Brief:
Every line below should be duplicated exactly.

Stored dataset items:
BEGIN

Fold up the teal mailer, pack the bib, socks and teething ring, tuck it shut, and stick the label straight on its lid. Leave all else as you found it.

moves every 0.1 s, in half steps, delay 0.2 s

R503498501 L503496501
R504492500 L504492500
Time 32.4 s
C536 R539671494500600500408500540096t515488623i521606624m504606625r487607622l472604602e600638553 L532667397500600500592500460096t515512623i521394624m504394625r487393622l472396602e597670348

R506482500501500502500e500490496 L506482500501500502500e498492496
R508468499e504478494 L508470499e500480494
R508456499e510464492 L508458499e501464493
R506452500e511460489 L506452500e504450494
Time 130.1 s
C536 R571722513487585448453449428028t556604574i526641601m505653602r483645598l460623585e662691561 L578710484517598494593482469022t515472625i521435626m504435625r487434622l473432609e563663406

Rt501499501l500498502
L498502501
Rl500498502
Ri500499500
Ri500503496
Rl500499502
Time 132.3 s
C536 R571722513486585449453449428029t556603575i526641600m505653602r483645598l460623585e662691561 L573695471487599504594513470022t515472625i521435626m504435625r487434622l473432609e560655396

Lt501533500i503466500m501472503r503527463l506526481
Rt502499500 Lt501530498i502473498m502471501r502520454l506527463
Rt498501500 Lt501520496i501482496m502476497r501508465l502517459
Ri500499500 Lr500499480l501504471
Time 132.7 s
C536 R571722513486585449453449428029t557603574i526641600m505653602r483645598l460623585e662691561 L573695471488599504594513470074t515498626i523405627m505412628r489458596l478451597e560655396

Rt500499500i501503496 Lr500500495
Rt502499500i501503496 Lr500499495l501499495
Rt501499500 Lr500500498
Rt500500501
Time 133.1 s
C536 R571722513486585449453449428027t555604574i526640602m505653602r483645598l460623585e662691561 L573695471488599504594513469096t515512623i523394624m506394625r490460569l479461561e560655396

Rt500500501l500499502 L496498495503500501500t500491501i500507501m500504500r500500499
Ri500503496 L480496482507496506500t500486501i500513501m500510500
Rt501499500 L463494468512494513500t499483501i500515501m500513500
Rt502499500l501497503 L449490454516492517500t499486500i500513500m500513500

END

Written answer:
Fold up the teal mailer, pack the bib, socks and teething ring, tuck it shut, and stick the label straight on its lid. Leave all else as you found it.

moves every 0.1 s, in half steps, delay 0.2 s

R503498501 L503496501
R504492500 L504492500
Time 32.4 s
C536 R539671494500600500408500540096t515488623i521606624m504606625r487607622l472604602e600638553 L532667397500600500592500460096t515512623i521394624m504394625r487393622l472396602e597670348

R506482500501500502500e500490496 L506482500501500502500e498492496
R508468499e504478494 L508470499e500480494
R508456499e510464492 L508458499e501464493
R506452500e511460489 L506452500e504450494
Time 130.1 s
C536 R571722513487585448453449428028t556604574i526641601m505653602r483645598l460623585e662691561 L578710484517598494593482469022t515472625i521435626m504435625r487434622l473432609e563663406

Rt501499501l500498502
L498502501
Rl500498502
Ri500499500
Ri500503496
Rl500499502
Time 132.3 s
C536 R571722513486585449453449428029t556603575i526641600m505653602r483645598l460623585e662691561 L573695471487599504594513470022t515472625i521435626m504435625r487434622l473432609e560655396

Lt501533500i503466500m501472503r503527463l506526481
Rt502499500 Lt501530498i502473498m502471501r502520454l506527463
Rt498501500 Lt501520496i501482496m502476497r501508465l502517459
Ri500499500 Lr500499480l501504471
Time 132.7 s
C536 R571722513486585449453449428029t557603574i526641600m505653602r483645598l460623585e662691561 L573695471488599504594513470074t515498626i523405627m505412628r489458596l478451597e560655396

Rt500499500i501503496 Lr500500495
Rt502499500i501503496 Lr500499495l501499495
Rt501499500 Lr500500498
Rt500500501
Time 133.1 s
C536 R571722513486585449453449428027t555604574i526640602m505653602r483645598l460623585e662691561 L573695471488599504594513469096t515512623i523394624m506394625r490460569l479461561e560655396

Rt500500501l500499502 L496498495503500501500t500491501i500507501m500504500r500500499
Ri500503496 L480496482507496506500t500486501i500513501m500510500
Rt501499500 L463494468512494513500t499483501i500515501m500513500
Rt502499500l501497503 L449490454516492517500t499486500i500513500m500513500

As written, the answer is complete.